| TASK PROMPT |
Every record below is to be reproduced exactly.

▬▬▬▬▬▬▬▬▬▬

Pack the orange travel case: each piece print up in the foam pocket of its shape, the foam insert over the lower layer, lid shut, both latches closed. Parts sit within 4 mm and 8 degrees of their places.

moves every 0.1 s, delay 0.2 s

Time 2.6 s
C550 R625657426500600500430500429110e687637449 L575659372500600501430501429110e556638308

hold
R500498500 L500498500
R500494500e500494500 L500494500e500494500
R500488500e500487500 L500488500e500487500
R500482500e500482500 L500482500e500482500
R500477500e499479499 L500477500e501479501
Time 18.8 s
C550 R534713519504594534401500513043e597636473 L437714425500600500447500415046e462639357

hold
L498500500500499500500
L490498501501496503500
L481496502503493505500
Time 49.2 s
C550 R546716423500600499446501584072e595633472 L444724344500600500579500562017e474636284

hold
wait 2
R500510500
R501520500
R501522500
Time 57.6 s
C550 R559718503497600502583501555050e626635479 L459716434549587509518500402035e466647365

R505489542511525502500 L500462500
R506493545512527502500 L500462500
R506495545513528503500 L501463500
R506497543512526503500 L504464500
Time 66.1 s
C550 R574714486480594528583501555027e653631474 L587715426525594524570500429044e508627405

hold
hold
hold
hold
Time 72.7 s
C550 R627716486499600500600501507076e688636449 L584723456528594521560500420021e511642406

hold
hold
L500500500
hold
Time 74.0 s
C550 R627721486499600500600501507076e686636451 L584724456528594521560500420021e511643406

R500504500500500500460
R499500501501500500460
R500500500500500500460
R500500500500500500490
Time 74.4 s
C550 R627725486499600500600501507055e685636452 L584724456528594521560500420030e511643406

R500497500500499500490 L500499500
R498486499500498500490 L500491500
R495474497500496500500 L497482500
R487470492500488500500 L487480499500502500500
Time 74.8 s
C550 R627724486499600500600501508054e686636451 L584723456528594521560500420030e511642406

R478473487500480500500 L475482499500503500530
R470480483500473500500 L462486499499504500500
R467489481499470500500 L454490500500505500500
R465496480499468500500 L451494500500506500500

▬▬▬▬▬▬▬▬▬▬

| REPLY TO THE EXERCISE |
Pack the orange travel case: each piece print up in the foam pocket of its shape, the foam insert over the lower layer, lid shut, both latches closed. Parts sit within 4 mm and 8 degrees of their places.

moves every 0.1 s, delay 0.2 s

Time 2.6 s
C550 R625657426500600500430500429110e687637449 L575659372500600501430501429110e556638308

hold
R500498500 L500498500
R500494500e500494500 L500494500e500494500
R500488500e500487500 L500488500e500487500
R500482500e500482500 L500482500e500482500
R500477500e499479499 L500477500e501479501
Time 18.8 s
C550 R534713519504594534401500513043e597636473 L437714425500600500447500415046e462639357

hold
L498500500500499500500
L490498501501496503500
L481496502503493505500
Time 49.2 s
C550 R546716423500600499446501584072e595633472 L444724344500600500579500562017e474636284

hold
wait 2
R500510500
R501520500
R501522500
Time 57.6 s
C550 R559718503497600502583501555050e626635479 L459716434549587509518500402035e466647365

R505489542511525502500 L500462500
R506493545512527502500 L500462500
R506495545513528503500 L501463500
R506497543512526503500 L504464500
Time 66.1 s
C550 R574714486480594528583501555027e653631474 L587715426525594524570500429044e508627405

hold
hold
hold
hold
Time 72.7 s
C550 R627716486499600500600501507076e688636449 L584723456528594521560500420021e511642406

hold
hold
L500500500
hold
Time 74.0 s
C550 R627721486499600500600501507076e686636451 L584724456528594521560500420021e511643406

R500504500500500500460
R499500501501500500460
R500500500500500500460
R500500500500500500490
Time 74.4 s
C550 R627725486499600500600501507055e685636452 L584724456528594521560500420030e511643406

R500497500500499500490 L500499500
R498486499500498500490 L500491500
R495474497500496500500 L497482500
R487470492500488500500 L487480499500502500500
Time 74.8 s
C550 R627724486499600500600501508054e686636451 L584723456528594521560500420030e511642406

R478473487500480500500 L475482499500503500530
R470480483500473500500 L462486499499504500500
R467489481499470500500 L454490500500505500500
R465496480499468500500 L451494500500506500500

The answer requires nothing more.